Alors que les comptes de beaucoup d'associations sont dans le rouge, doivent-elles développer des activités commerciales pour se financer ? Le gouvernement vient de lancer une mission sur le sujet, quand de nombreuses structures dénoncent au contraire le désengagement financier de l'état.

Une boutique solidaire de la Croix-rouge à Bordeaux
Une boutique solidaire de la Croix-rouge à Bordeaux © AFP / Constant Forme-Becherat / Hans Lucas

Les conclusions de cette mission sont attendues dans les prochaines semaines alors que l'exécutif ne se cache pas de vouloir rapprocher le secteur lucratif du secteur associatif. Certaines associations ont déjà amorcé le virage pour dégager leurs propres recettes, qui leur permettent ensuite de financer des activités d'intérêt général. C'est le cas d'une boutique textile de la Croix Rouge française, à Houilles, en région parisienne, où on explique, entre les portants de vêtements : "Si vous achetez ce manteau, on va pouvoir payer des vacances à des enfants défavorisés" affirme Jacques Grimont, administrateur national de la Croix-Rouge Française.

Les subventions, qui étaient surtout locales, diminuent, et on se retrouve avec cette nécessité de générer nous-mêmes des ressources financières.

Pour financer ses maraudes et ses actions d'aides alimentaires, la Croix Rouge française vend depuis des années des vêtements de seconde main. Et d'ici quelques semaines, l'activité textile de la Croix rouge va même se transformer, se professionnaliser. Nouvelle marque, nouvelles boutiques de standing pour attirer plus de monde et dégager plus de bénéfices, nouveau concept aussi. Jacques Grimont explique : 

Dans les boutiques de demain, on prendra les mêmes codes que les géants de l'habillement, à la sauce Croix-Rouge. En reprenant ces codes-là, on arrivera à avoir plus d'impact. 
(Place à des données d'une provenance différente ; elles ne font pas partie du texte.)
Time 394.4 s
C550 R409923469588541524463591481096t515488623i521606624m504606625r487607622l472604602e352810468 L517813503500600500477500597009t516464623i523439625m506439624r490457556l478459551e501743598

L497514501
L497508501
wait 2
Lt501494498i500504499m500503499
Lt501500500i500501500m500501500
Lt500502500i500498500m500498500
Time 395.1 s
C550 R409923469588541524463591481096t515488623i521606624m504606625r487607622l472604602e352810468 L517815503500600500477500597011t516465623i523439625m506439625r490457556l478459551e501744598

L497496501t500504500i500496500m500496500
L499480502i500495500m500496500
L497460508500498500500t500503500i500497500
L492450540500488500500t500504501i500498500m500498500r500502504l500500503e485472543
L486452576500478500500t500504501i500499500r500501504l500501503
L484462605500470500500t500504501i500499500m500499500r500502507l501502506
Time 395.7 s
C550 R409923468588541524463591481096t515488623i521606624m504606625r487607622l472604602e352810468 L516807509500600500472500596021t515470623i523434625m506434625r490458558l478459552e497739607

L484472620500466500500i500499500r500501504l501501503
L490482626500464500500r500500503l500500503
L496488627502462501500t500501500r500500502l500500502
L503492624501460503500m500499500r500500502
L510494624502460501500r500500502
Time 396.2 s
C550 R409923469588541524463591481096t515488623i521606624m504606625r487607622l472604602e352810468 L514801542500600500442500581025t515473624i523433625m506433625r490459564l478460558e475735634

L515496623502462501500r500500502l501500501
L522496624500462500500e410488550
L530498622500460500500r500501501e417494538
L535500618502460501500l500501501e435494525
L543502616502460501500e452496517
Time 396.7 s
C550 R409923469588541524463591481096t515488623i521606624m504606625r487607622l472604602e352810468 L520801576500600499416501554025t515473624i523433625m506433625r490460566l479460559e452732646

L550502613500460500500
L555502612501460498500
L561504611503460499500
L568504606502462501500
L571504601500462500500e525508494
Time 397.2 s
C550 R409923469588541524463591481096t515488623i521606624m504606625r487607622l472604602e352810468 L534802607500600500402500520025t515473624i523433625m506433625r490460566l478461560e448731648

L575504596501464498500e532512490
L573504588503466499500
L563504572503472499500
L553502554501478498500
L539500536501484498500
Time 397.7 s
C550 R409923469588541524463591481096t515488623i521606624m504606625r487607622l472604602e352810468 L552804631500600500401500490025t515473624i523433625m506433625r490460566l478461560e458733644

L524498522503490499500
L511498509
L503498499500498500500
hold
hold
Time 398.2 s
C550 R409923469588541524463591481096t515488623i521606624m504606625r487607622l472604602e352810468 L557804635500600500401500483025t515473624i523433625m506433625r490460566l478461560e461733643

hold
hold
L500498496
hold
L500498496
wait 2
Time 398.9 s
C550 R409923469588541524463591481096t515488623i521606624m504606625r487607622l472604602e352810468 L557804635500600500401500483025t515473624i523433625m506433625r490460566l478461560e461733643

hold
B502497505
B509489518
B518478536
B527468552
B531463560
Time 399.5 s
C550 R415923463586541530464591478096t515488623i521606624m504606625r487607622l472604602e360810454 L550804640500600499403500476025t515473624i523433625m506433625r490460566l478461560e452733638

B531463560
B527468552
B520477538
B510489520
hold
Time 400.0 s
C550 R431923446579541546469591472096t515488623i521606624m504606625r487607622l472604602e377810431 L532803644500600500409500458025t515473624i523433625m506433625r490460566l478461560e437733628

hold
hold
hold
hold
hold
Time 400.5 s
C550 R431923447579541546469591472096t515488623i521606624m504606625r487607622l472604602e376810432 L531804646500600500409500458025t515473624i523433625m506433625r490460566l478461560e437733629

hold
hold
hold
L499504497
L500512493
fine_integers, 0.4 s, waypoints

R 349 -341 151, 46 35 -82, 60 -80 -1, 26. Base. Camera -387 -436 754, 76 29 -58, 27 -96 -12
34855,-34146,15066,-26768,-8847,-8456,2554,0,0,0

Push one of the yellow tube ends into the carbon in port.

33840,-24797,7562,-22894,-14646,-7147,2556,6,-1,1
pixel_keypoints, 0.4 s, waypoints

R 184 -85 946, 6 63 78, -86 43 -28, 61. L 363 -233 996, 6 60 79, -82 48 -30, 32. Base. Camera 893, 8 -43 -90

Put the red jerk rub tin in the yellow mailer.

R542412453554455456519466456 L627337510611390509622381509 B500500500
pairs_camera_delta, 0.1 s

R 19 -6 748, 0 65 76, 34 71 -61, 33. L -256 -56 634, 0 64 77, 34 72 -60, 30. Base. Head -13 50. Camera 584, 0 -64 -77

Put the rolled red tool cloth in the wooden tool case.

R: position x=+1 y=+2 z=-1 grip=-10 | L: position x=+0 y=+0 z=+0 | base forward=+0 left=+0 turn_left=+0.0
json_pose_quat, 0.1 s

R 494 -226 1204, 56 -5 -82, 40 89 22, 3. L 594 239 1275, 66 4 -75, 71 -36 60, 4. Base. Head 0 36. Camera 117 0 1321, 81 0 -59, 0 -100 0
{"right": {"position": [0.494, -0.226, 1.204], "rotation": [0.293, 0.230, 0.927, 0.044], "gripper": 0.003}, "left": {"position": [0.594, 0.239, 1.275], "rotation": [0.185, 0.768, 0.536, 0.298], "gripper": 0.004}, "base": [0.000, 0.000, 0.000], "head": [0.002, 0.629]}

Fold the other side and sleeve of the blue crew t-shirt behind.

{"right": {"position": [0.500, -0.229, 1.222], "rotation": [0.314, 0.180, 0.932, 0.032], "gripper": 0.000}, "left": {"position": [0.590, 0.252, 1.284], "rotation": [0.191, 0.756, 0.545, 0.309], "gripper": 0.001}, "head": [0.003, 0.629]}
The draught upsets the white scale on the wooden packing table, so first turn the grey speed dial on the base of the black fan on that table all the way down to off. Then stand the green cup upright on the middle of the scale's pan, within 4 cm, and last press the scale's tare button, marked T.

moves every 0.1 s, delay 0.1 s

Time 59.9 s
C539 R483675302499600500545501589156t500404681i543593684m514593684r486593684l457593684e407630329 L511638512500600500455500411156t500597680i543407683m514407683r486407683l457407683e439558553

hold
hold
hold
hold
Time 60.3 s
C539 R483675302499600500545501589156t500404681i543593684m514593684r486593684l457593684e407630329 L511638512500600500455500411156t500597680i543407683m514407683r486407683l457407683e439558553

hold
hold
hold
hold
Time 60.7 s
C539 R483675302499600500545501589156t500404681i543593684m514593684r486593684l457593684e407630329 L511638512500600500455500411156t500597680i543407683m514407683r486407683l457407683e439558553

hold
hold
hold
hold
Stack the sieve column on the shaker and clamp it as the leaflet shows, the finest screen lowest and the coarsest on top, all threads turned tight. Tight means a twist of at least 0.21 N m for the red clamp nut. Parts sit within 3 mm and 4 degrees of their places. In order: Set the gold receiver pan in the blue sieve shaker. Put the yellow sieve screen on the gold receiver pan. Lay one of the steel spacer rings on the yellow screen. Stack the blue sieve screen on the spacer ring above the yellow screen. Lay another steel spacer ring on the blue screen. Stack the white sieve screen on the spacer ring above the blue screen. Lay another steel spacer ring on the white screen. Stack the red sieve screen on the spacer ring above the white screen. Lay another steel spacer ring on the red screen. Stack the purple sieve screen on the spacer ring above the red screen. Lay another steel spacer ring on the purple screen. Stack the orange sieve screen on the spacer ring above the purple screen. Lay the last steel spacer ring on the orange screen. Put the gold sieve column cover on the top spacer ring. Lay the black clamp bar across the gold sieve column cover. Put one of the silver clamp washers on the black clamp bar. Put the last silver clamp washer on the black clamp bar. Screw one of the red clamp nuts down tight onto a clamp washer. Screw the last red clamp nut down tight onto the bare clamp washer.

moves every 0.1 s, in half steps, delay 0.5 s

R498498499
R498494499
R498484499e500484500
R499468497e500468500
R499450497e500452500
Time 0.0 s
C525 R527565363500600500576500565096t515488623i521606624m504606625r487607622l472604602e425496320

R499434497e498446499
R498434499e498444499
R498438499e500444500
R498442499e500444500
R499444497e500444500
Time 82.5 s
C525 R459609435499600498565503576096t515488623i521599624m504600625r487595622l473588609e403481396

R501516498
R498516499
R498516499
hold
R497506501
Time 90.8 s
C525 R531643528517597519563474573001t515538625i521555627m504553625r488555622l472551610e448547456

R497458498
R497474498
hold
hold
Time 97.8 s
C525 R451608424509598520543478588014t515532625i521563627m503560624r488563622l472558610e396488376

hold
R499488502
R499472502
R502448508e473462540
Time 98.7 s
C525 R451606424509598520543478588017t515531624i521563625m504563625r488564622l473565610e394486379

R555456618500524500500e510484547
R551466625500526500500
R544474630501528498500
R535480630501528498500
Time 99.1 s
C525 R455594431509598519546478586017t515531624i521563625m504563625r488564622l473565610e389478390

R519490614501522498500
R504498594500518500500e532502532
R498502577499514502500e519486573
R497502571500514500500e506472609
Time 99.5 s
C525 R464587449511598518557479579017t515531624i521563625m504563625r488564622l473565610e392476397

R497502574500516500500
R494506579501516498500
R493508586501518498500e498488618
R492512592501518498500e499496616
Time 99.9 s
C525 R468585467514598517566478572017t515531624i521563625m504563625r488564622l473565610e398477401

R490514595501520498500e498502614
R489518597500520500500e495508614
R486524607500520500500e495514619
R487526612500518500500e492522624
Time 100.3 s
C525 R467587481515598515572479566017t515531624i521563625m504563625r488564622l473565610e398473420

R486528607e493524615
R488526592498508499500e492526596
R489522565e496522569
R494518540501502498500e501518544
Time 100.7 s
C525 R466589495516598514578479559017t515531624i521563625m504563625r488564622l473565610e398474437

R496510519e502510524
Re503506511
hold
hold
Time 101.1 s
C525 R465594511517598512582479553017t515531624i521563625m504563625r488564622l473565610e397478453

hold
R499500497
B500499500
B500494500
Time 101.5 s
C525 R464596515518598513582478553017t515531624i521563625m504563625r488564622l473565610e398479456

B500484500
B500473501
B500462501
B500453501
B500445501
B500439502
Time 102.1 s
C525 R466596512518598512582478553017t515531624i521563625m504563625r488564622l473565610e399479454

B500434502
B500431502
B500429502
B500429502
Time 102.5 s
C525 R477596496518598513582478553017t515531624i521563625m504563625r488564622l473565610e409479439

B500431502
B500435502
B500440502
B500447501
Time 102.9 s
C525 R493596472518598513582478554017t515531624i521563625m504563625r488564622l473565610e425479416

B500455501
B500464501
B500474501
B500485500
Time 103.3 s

Un pied de plus dans l'économie de marché pour plus d'impact social en somme... et une bonne chose pour Cathy Racon Bouzon députée LREM des Bouches-du-Rhône, missionnée par le gouvernement pour réfléchir aux moyens de resserrer les liens entre associations et activités commerciales : "Le regard porté sur ça, c'est de dire que à partir du moment où les associations entrent dans une démarche lucrative, elles ne sont plus à vocation d'intérêt social, ce qui est faux, il faut arriver à lever ce frein".

Mais le message passe mal auprès de structures associatives plus petites... souvent fragilisées par la baisse des subventions, les appels à projets de plus en plus chronophages et la fin des emplois aidés. À Saint-Denis, l'association d'alphabétisation "Les femmes des Francmoisins" a failli mettre la clé sous la porte il y a un an et demi. 

Sa présidente Hajera Lakehal est plutôt sceptique : "Dans notre parcours, ce type de questions on se l'est posé, notamment avec un restaurant associatif, qui était lui-même un projet associatif, qui permettait à ces femmes de pouvoir travailler et créer une entreprise. On n'arrivait pas à réinvestir suffisamment de bénéfices pour réinvestir cela dans le travail de l'association, c'est un leurre, c'est un leurre. Et on est toujours en train de nous dire : 'Si vous n'avez pas d'argent, c'est votre faute'".

Autant d'injonctions directes ou indirectes qui inquiètent aussi Philippe Jashan le président du Mouvement Associatif, alliance de 700 fédérations associatives. La part des financements publics dans l'activité du secteur est tombée à 20%, et tout cela n'est pas anodin selon lui : 

C'est une question de société : à quoi sert le financement public, à quoi doivent servir les impôts ? Je crains qu'on ne donne pas suffisamment d'attention aux conséquences que cela peut produire sur la société.

Parmi les pistes de mesures sur la table du gouvernement : de nouvelles règles d'imposition des activités lucratives dans les associations, et la création de nouveaux pactes locaux de mécénat. Alors que le secteur réclame aujourd'hui, avant toute autre chose, une reconnaissance de ses spécificités et de son rôle dans le tissage du lien social.